The Israeli president and his wife flew to Iași, where Fascists murdered 13,000 Jews in 1941.

Israeli President Isaac Herzogn and his wife, Michal, arrive in Iasi, Romania on June 28, 2026. Photo credit: Kobu Gideon/GPO.
Israeli President Isaac Herzogn and his wife, Michal, arrive in Iasi, Romania on June 28, 2026. Photo credit: Kobu Gideon/GPO.

Israeli President Isaac Herzog and his wife Michal on Sunday visited the city of Iași, Romania, to begin their state visit to the country.

Herzog is due to attend a state ceremony marking 85 years since the Iași pogrom, one of the worst massacres of Romanian Jewry during the Holocaust, in which thousands of Jews were murdered, according to the President’s Office.

The ceremony will be held at the city’s Jewish cemetery, where many of the pogrom’s victims lie in a mass grave.

Herzog is scheduled to attend a reburial ceremony for 22 victims of the pogrom whose remains were recently identified, after which he will visit the Holocaust museum and additional memorial sites in the city. On X, Herzog wrote “will hold meetings with President Nicușor Dan and Romania’s political leadership, and address the joint plenary of the Romanian Parliament, where I will pay tribute to the longstanding friendship and cooperation between Israel and Romania.”

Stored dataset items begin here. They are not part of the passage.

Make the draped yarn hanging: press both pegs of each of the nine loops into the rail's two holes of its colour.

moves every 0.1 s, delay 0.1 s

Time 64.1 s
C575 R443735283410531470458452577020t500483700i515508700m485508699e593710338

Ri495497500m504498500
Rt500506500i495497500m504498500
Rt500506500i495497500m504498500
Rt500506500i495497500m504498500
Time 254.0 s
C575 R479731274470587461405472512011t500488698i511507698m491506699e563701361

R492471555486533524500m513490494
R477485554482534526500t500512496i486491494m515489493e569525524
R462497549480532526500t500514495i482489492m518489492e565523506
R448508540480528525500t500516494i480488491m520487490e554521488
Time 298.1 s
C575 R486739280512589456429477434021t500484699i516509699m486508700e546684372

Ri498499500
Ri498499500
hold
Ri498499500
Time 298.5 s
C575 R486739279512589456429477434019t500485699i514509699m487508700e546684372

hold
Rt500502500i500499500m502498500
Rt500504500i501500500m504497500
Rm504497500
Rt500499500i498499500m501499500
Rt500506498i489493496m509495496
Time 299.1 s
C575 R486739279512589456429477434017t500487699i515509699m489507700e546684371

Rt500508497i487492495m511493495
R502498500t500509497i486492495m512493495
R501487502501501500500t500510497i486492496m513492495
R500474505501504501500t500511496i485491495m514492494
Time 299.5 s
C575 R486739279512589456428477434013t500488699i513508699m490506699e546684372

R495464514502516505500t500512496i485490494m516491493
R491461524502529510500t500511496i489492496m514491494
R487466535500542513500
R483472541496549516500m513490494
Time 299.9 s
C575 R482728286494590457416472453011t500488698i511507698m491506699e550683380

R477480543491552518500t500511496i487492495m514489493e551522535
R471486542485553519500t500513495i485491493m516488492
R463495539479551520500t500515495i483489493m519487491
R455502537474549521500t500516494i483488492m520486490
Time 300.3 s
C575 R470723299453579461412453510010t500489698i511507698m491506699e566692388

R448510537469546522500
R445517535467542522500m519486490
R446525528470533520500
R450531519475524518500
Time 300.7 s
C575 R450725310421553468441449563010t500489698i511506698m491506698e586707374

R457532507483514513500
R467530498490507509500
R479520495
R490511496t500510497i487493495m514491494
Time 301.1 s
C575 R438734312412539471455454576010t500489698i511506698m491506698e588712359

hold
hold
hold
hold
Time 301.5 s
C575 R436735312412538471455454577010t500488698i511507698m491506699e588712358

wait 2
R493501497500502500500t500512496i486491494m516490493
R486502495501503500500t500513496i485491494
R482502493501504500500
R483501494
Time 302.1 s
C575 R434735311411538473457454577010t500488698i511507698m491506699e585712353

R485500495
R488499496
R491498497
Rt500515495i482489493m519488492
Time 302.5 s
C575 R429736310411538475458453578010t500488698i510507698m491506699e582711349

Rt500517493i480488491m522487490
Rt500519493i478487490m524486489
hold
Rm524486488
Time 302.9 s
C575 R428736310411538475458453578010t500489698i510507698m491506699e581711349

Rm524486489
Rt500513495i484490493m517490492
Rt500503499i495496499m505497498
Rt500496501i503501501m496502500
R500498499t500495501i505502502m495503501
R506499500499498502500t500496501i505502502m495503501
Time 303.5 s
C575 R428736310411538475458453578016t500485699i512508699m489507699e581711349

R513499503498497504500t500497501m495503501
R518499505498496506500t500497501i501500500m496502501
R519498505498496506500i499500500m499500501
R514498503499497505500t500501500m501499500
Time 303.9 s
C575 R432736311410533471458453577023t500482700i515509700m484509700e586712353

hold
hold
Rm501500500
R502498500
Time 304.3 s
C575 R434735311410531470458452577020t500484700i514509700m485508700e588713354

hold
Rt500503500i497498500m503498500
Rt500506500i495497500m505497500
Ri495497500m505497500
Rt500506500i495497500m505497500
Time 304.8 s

Romanian Foreign Minister Toiu Oana wrote on X on Saturday about the pogrom, in which some 13,000 Jews were murdered. She did not mention Herzog’s visit.

“Over 13,000 Romanian Jews were killed in the city or on the “death trains”. Romanian citizens, killed by a Romanian regime that many still heroize today by falsifying history. The truth cannot be avoided, it must be assumed, and Romania has begun to assume it,” wrote Oana.

She also mentioned how “some Romanian diplomats who opposed the decision to mark the passports of Jews [had] helped many people to be saved in time from extermination. Even in the darkest episodes of history, there were heroes,” adding that she had discussed this with Rabbi Yehuda Kaploun, whom U.S. President Donald Trump appointed last year to serve as U.S. special envoy to monitor and combat antisemitism.

Romania had some 800,000 Jews before the Holocaust. Today, the minority’s population is estimated as about 8,000.